More importantly, ask the question as to how you can qualify your transactions for the target interchange price. Some companies perform really well in configuring and coordinating the technology needed to minimize your company’s credit card expenses. Don’t miss out on cool tools or the ability to pass along the data needed to reduce costs through better-qualified transactions.
Older technology and the endpoint solution used, may not understand the card type used and not prompt for or pass for instance a purchase order number, just one data point required to achieve the target interchange on purchase and business cards. If you are not sending this data, the target interchange for a Business-2-Business (B2B) transaction is missed.
Why is this important? Well, 90% of your credit card acceptance expense is made up of interchange and card assessments, while approximately 10% of the cost is attributed to processor expense.
In many cases, the expense due to downgraded transactions can dwarf any other processing expense. Interchange pricing is typically quoted in basis points. Let’s take the example of business and purchasing cards, and for every qualifying B2B transaction you accept, you could be paying up to 75 basis points in downgrade fees. This creates an opportunity to save thousands of dollars depending on your card type mix and interchange qualification level.
There are endpoint solutions, payment gateways and integrated payments providers available in the market that use updated technology, and have an understanding of the interchange price categories to identify and pass the qualifying bits of data needed to ensure that your card acceptance expense is optimized. These types of companies can dramatically reduce the fees associated with interchange downgrades and overall payment processing expense.
Certain industries qualify for attractive target interchange categories, as the card brands wish to incentivize growth in specific industries, including Nonprofits and Service industries. Properly configuring your account to take advantage of these incentives can save a considerable amount of money in card acceptance expense. For instance, Nonprofit organizations qualify for target interchange pricing roughly .30% less than a typical eCommerce business. This equals 30 cents on every hundred dollars processed and can quickly add up! You may be surprised to learn American Express also offers incentivized rates for certain industries as well. Ask questions, find out if you qualify for any incentive programs and confirm you’re correctly configured for your business type and card acceptance.

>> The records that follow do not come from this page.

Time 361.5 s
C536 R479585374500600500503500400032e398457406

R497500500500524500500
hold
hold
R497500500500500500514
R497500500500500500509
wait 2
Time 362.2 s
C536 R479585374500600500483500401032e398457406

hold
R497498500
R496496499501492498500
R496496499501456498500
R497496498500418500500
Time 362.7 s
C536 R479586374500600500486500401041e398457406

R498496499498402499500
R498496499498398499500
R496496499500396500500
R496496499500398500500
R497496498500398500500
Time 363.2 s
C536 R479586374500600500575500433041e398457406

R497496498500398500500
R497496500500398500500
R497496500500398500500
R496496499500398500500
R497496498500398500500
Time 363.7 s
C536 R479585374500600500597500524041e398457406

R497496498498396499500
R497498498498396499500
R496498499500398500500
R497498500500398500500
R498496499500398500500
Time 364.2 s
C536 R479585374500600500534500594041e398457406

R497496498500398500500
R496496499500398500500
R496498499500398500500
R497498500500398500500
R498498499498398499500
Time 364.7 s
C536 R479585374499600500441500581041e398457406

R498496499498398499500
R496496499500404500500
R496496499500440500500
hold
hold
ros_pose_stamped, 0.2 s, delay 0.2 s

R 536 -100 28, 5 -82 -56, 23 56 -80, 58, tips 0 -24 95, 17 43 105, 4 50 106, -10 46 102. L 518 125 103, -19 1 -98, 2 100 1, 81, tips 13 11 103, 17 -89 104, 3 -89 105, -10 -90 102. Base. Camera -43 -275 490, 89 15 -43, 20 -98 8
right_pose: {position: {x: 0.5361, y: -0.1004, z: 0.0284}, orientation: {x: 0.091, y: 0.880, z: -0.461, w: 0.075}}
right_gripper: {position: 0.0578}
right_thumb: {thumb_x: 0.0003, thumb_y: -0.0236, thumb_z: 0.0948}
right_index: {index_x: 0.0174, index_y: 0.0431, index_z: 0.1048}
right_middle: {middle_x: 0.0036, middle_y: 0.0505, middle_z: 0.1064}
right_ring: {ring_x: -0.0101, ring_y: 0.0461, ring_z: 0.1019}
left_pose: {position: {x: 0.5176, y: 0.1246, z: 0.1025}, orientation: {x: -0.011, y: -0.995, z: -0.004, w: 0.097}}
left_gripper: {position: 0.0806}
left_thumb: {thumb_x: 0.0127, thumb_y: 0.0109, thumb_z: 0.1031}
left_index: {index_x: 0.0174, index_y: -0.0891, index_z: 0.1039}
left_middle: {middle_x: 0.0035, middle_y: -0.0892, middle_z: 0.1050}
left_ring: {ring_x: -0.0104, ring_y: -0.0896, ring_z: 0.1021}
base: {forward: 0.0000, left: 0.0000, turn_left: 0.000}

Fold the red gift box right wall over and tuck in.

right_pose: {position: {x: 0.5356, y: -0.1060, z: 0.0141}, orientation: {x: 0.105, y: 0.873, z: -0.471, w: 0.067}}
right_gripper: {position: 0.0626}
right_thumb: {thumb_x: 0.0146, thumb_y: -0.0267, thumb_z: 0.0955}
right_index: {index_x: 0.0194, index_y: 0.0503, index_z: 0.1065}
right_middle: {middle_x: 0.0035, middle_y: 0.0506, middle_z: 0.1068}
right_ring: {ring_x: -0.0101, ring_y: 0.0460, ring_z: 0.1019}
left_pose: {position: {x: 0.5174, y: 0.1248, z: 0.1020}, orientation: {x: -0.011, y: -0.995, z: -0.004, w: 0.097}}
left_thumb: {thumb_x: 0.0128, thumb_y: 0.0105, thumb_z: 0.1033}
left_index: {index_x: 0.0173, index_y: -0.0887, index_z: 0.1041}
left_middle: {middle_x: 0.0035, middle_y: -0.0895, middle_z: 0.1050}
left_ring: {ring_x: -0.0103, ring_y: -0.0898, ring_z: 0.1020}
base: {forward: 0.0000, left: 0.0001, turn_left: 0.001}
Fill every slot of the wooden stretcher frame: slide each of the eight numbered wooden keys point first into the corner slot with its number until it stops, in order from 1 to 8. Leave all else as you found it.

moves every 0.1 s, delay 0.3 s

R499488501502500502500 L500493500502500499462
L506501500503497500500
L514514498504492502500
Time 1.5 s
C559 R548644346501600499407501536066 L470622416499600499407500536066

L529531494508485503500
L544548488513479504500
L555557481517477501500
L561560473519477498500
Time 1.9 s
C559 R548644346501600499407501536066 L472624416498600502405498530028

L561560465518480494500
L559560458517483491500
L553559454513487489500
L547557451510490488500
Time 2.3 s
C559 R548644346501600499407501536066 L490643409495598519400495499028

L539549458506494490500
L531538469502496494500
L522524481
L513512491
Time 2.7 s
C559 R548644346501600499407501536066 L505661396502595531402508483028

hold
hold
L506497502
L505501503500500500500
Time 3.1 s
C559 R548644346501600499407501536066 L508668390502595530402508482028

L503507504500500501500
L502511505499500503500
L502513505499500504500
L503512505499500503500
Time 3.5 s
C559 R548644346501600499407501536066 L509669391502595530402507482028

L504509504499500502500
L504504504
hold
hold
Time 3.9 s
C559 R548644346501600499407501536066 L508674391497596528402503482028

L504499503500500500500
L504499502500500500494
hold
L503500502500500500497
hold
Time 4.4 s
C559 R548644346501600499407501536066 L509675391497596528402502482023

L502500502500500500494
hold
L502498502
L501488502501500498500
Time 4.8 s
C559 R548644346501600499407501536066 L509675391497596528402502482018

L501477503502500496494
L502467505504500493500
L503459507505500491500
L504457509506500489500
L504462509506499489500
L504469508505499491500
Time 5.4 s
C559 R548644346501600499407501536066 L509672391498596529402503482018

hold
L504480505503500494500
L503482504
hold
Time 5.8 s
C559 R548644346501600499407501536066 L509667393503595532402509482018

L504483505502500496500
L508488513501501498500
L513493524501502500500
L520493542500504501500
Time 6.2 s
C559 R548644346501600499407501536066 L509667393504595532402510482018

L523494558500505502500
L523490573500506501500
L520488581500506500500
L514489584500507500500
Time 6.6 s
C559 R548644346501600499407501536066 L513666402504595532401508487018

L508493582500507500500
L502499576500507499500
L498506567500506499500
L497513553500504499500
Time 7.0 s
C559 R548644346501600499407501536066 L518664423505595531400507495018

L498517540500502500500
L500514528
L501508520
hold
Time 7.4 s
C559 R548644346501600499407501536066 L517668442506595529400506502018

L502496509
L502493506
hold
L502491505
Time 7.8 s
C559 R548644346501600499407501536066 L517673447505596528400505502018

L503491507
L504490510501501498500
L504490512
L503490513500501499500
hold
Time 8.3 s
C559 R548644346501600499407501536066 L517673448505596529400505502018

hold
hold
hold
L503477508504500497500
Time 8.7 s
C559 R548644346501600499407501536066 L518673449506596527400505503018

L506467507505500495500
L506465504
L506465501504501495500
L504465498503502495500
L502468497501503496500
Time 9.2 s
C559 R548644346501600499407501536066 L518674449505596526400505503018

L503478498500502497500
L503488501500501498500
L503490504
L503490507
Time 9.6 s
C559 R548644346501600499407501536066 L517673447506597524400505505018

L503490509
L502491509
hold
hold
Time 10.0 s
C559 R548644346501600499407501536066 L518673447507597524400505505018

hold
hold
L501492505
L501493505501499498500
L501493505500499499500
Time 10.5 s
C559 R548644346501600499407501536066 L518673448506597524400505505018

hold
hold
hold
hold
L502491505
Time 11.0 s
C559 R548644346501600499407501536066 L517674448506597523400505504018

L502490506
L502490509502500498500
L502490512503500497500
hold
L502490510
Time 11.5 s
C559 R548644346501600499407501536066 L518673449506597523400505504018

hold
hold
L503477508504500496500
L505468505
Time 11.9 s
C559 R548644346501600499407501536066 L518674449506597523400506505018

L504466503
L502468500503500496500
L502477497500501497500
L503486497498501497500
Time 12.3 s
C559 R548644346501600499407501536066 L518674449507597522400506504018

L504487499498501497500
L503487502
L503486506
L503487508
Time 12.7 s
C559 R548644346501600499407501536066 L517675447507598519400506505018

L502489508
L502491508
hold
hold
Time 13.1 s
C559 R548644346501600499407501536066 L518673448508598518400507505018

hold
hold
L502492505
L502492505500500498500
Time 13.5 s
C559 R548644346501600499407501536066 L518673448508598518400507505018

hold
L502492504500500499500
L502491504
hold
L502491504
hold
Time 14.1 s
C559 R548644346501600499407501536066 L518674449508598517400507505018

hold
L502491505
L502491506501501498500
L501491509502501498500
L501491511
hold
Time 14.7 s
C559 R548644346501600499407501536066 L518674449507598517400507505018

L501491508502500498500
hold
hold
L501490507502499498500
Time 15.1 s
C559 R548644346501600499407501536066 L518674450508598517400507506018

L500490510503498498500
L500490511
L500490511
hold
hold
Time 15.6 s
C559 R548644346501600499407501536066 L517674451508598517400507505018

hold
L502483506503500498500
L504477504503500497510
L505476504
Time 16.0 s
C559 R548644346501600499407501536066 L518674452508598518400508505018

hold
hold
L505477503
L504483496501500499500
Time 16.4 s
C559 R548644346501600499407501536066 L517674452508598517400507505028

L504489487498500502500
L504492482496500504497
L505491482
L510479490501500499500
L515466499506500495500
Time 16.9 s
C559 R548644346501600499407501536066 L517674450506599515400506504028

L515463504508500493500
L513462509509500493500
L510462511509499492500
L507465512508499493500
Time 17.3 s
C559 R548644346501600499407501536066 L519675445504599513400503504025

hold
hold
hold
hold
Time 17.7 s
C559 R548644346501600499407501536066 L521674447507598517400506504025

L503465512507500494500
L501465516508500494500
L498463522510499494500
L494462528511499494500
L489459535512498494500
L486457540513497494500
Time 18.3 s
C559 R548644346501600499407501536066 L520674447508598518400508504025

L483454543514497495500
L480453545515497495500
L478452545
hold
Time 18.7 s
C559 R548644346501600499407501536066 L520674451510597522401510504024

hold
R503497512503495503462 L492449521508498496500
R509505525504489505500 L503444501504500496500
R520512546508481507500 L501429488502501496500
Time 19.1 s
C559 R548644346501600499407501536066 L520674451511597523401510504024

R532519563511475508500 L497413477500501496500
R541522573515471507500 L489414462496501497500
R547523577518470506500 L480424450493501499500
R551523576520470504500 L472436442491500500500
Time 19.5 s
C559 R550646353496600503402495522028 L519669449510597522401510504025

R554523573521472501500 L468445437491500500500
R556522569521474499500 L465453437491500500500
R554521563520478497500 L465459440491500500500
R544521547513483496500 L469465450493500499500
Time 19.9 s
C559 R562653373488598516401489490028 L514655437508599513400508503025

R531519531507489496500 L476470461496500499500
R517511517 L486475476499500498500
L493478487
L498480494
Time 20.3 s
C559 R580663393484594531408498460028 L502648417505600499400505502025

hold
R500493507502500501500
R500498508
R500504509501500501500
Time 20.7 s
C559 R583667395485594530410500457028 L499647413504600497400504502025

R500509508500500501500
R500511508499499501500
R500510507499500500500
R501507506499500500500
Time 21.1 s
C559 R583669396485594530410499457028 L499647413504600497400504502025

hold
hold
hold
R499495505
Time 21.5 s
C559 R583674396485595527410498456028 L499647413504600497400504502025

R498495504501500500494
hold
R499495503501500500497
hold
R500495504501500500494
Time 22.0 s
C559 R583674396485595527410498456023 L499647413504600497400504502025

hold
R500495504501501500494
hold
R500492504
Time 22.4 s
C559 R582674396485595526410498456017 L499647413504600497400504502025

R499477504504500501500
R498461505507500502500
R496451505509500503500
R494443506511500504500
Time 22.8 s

The final element is the acquirer’s, remember sometimes referred to as a processor, pricing proposal. Basis points, monthly fees, and transaction costs make up the last 10% of the card acceptance expense. When reviewing your proposal, look for fees such as “club”, “portal” or “security“ (outside of PCI) as these may represent hidden costs that add up quickly. Review your gateway and checkout statements as well. These costs may be billed separately and could represent a layer of expense that can be eliminated by using an integrated payments provider, saving you at least 5 to 10 cents on every transaction.